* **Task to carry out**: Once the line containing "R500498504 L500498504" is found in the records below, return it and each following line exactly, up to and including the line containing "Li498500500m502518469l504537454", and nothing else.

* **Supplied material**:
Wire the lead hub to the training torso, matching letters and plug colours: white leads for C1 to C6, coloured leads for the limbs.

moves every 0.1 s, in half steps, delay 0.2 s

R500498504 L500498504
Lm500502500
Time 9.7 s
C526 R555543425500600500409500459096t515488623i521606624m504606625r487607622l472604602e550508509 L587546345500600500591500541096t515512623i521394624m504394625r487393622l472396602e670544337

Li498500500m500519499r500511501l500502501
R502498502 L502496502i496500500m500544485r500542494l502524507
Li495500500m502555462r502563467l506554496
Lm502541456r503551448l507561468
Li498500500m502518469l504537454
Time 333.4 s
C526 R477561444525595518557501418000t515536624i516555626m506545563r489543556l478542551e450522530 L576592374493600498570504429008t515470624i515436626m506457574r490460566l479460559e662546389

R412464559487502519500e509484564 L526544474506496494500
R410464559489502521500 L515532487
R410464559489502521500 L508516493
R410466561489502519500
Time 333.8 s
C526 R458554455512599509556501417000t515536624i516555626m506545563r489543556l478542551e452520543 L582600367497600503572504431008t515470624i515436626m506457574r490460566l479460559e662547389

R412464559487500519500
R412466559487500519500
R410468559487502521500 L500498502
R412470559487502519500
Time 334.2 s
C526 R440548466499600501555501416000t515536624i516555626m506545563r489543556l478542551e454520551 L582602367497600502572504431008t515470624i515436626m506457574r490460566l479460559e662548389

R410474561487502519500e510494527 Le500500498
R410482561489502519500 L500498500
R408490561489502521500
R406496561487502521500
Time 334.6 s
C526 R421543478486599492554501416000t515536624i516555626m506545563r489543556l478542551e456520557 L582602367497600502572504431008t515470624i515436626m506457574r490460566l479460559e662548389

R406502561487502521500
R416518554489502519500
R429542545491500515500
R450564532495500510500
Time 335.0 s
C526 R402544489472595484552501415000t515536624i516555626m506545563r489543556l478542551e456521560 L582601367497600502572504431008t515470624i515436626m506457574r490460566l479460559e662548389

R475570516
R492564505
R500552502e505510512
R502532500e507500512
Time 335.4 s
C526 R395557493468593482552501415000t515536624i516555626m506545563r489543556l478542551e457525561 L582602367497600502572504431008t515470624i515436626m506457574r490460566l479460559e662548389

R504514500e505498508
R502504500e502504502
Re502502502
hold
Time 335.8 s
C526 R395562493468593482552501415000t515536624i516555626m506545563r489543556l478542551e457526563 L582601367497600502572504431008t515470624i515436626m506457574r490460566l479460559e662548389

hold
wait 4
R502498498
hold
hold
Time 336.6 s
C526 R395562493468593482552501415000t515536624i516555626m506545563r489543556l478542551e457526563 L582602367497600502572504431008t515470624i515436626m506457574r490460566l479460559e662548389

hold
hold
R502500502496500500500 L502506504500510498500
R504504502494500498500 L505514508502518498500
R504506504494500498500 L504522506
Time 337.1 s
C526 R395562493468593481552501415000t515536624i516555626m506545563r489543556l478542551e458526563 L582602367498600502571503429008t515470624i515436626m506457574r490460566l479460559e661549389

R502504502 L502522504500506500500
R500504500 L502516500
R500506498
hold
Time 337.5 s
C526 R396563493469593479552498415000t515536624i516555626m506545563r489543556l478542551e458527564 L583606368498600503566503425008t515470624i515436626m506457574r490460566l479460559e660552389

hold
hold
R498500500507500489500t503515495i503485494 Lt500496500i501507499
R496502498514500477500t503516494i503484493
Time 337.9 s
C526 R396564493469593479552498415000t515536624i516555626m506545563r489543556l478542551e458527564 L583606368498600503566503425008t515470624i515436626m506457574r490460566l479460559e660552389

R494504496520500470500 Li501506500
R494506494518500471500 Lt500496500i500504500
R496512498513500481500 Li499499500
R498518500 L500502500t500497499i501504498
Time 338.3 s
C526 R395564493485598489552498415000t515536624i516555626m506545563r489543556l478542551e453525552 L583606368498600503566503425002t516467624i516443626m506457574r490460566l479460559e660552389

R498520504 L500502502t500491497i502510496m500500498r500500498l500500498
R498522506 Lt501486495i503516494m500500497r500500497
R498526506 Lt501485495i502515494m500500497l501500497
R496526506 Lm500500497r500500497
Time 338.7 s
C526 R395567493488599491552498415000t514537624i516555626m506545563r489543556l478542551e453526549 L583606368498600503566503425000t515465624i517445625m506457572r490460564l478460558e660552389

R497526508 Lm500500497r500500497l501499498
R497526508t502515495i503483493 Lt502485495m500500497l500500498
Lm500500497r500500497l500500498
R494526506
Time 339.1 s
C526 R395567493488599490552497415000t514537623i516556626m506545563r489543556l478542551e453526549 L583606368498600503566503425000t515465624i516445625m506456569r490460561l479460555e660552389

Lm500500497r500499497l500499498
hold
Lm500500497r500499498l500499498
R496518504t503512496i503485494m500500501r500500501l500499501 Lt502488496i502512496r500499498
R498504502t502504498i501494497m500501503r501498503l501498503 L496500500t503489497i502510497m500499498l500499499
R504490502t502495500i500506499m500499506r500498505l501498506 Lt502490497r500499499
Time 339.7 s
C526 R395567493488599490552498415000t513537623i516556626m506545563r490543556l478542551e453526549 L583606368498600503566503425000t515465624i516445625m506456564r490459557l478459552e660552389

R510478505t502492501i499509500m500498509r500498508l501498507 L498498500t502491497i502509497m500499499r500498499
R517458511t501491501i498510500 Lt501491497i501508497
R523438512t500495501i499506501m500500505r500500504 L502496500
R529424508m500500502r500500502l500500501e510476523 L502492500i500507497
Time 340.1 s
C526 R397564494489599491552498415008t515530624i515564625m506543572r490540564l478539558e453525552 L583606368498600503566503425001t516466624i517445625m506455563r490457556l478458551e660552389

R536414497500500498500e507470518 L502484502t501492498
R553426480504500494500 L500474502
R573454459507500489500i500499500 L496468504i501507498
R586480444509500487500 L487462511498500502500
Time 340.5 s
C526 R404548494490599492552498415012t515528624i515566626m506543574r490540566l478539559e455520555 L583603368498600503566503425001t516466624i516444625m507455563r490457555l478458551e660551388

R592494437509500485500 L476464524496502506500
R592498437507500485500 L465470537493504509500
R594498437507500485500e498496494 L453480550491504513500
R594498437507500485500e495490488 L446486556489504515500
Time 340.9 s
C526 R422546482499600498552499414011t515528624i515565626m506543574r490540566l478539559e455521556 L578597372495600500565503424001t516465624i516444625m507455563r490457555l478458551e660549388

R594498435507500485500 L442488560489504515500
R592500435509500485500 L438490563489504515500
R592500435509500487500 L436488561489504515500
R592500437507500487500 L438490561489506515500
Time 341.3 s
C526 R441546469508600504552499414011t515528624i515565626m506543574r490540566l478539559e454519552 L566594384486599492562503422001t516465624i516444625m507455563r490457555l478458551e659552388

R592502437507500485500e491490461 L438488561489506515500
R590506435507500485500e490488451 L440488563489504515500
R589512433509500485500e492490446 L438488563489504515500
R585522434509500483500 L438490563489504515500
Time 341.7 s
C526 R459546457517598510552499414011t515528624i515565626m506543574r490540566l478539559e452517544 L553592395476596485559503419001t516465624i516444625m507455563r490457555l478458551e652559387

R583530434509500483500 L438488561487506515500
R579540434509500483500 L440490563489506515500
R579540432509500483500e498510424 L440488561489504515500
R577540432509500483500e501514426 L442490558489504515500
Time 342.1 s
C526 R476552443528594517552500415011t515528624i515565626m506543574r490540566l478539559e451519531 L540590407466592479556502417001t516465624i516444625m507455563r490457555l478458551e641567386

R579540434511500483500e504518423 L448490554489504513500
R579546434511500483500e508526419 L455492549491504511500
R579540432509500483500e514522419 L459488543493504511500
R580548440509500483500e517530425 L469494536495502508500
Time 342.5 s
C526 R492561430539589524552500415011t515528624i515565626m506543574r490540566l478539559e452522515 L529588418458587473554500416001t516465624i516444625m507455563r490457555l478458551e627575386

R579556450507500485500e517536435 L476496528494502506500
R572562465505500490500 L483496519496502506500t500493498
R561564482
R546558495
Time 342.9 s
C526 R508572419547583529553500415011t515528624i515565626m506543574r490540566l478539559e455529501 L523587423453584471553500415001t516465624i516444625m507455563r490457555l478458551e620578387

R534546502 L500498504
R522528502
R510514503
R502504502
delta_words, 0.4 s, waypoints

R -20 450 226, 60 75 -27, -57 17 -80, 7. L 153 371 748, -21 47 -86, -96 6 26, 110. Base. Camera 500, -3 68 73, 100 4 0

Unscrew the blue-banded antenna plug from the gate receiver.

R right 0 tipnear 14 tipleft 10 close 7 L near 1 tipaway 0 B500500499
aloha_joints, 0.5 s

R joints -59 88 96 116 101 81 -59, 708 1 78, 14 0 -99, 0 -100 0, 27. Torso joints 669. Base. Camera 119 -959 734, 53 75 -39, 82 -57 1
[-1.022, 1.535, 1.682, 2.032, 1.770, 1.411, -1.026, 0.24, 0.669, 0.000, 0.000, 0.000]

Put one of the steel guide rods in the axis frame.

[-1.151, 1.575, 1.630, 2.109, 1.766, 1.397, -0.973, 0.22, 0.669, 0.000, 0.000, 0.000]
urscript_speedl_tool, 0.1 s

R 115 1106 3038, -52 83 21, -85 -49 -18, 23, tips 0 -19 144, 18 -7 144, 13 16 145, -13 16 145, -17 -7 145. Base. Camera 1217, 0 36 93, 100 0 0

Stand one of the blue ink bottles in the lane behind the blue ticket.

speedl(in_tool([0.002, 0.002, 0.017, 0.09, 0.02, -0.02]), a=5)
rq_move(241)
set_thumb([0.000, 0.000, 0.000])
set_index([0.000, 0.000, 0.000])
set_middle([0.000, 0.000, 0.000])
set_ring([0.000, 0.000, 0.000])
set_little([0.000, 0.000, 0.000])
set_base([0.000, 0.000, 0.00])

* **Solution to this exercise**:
R500498504 L500498504
Lm500502500
Time 9.7 s
C526 R555543425500600500409500459096t515488623i521606624m504606625r487607622l472604602e550508509 L587546345500600500591500541096t515512623i521394624m504394625r487393622l472396602e670544337

Li498500500m500519499r500511501l500502501
R502498502 L502496502i496500500m500544485r500542494l502524507
Li495500500m502555462r502563467l506554496
Lm502541456r503551448l507561468
Li498500500m502518469l504537454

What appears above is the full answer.